% No 'submit' option for the problems by themselves.
\documentclass{cos324}
% Comment out the line above and uncomment the line below for submitting.
% \documentclass[submit]{cos324}
\usepackage{newtxtext,newtxmath}
\usepackage{bm}
\usepackage{graphicx}
\usepackage{subcaption}
\usepackage{tikz}
\usepackage{color}
\usepackage{listings}
\usepackage{enumitem}
% Put in your full name and email address.
\name{Your Name}
\email{email@princeton.edu}
% You don't need to change these.
\course{COS324-S19}
\assignment{Assignment \#6}
\duedate{23:55pm Friday 10 May 2019}
\dropboxurl{https://dropbox.cs.princeton.edu/COS324_S2019/HW6}
\newcommand{\boldA}{\bm{A}}
\newcommand{\boldm}{\bm{m}}
\newcommand{\boldS}{\bm{S}}
\newcommand{\boldX}{\bm{X}}
\newcommand{\boldx}{\bm{x}}
\newcommand{\boldU}{\bm{U}}
\newcommand{\boldV}{\bm{V}}
\newcommand{\boldw}{\bm{w}}
\newcommand{\boldW}{\bm{W}}
\newcommand{\boldz}{\bm{z}}
\newcommand{\reals}{\mathbb{R}}
\newcommand{\distNorm}{\mathcal{N}}
\newcommand{\identity}{\mathbb{I}}
\newcommand{\given}{\,|\,}
\newcommand{\boldeta}{\bm{\eta}}
\newcommand{\boldmu}{\bm{\mu}}
\newcommand{\boldLambda}{\bm{\Lambda}}
\newcommand{\trans}{\text{T}}
\newcommand{\trace}{\text{trace}}
\begin{document}
% IMPORTANT: Uncomment the \documentclass command above with the [submit] option and put your name where it says ``your name''.
\begin{problem}[1pt]
Use the instructions above to put your name on the assignment when you compile this document.
\end{problem}
\subsection*{Problem 2: Lawn Darts [49 pts]}
Lawn darts was a classic fun family game, that also turned out to be somewhat deadly.
The game was played by throwing pointy weighted darts into the air and trying to have them land in a target area.
It was kind of like a weaponized version of horseshoes.
Like the \emph{Gilbert U-238 Atomic Energy Lab}, it is a toy that has been banned by the Consumer Product Safety Commission.
Fortunately, we're going to play it here in simulation.

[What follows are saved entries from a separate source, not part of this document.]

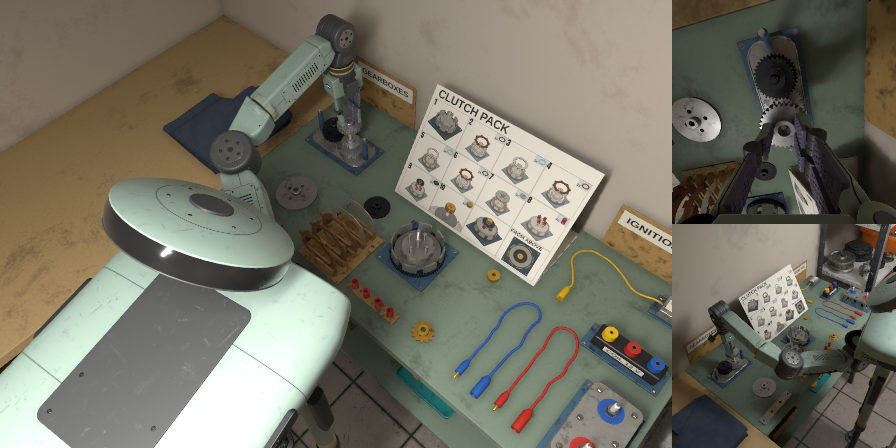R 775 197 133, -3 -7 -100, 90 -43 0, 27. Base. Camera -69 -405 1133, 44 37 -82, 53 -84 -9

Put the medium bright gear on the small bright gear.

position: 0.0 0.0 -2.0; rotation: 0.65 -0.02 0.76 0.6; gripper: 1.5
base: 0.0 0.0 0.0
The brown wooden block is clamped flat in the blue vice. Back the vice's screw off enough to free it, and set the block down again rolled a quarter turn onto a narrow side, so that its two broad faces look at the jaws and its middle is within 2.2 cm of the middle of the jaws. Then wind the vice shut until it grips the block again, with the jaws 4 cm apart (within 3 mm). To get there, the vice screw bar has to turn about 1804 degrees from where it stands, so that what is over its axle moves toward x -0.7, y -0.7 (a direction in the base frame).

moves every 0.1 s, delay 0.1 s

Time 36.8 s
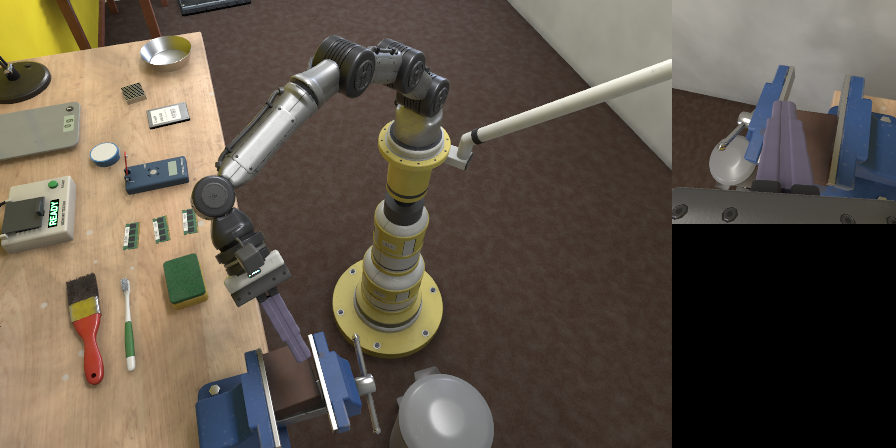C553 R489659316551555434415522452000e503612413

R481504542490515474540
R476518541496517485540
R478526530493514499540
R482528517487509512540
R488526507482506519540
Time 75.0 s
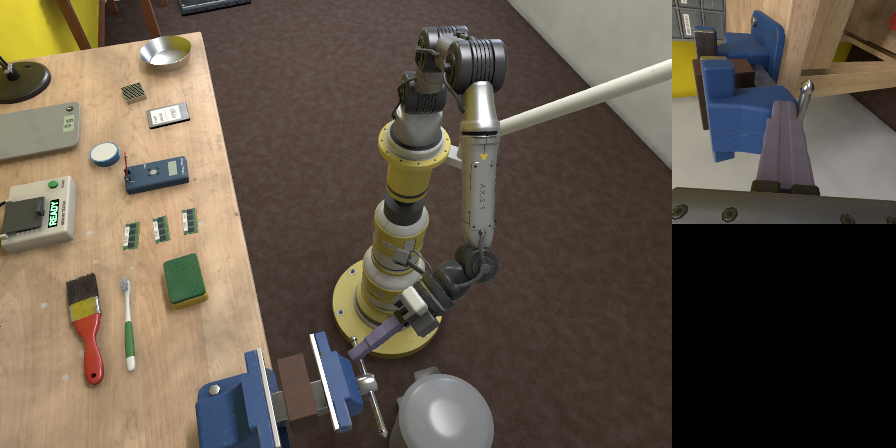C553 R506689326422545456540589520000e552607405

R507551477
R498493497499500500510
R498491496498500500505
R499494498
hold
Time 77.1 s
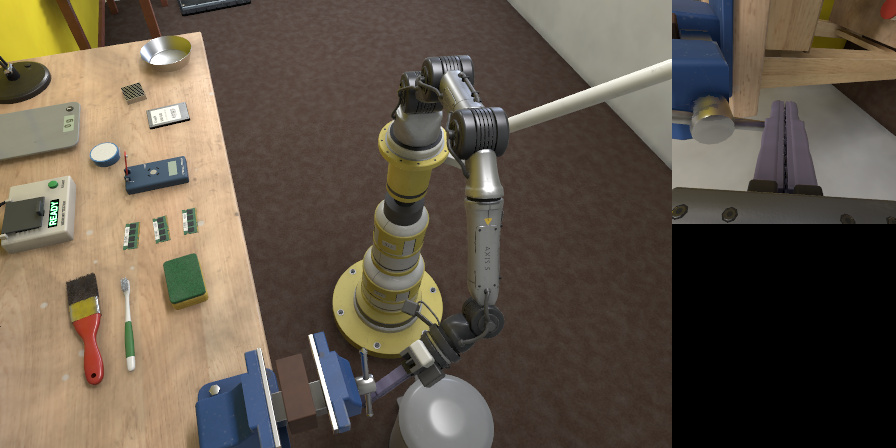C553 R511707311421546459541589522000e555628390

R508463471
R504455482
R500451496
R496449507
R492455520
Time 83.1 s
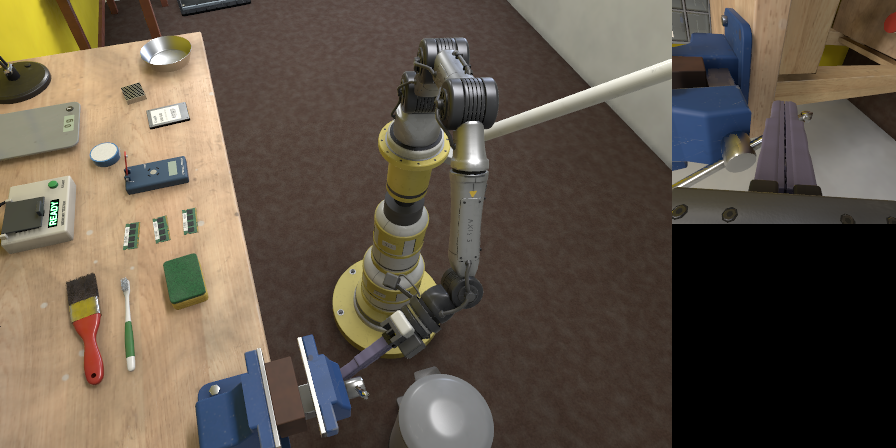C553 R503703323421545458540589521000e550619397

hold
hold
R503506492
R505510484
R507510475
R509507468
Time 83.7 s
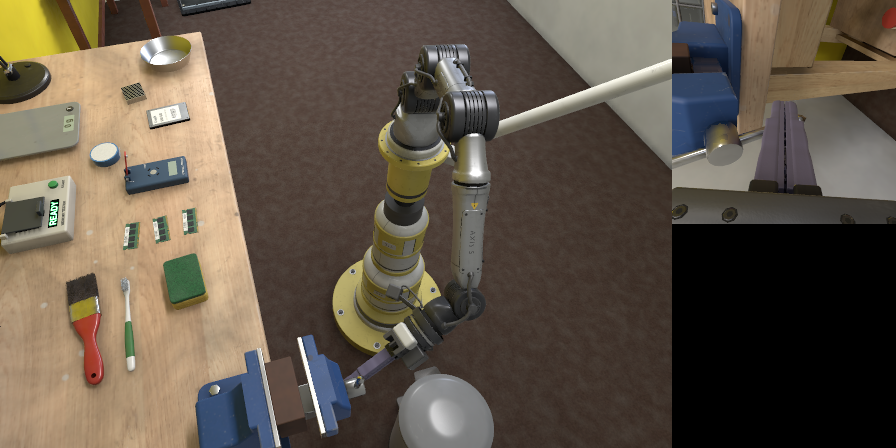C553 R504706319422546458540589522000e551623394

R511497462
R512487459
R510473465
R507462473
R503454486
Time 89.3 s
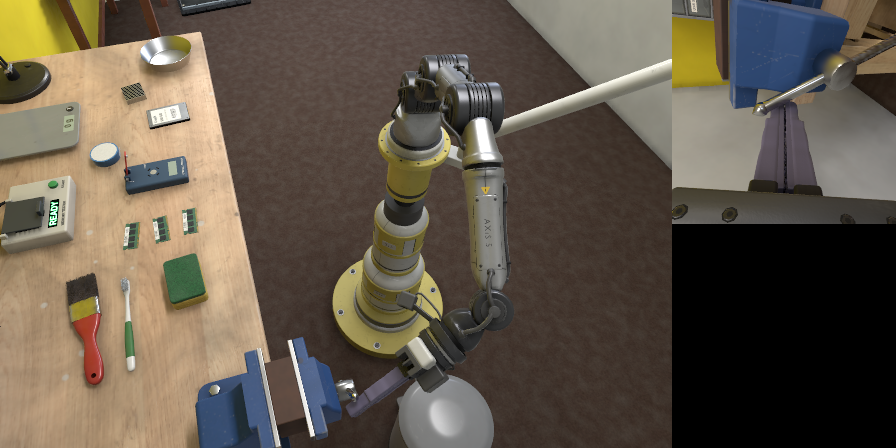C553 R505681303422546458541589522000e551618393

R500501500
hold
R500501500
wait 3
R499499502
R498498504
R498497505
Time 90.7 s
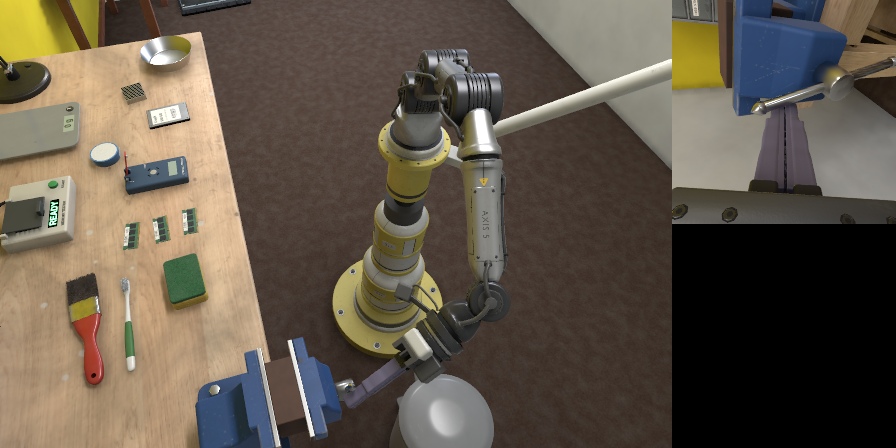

This will be a single-player game.
The idea is to throw darts at the grid in Figure~2 until you get \textbf{exactly} 101 points.
You'll start with zero points, and in each turn you aim a dart at one of the sixteen inner numbered points in the grid.
You're not a great aim, so you have a good chance to hit one of the other squares.
Whatever square you hit, you add that number of points to your score.
If you hit one of the blank squares in the ring, you add zero points.
You can't aim for the blank ring.
If you get a score of exactly 101, the game ends and you get one unit of reward.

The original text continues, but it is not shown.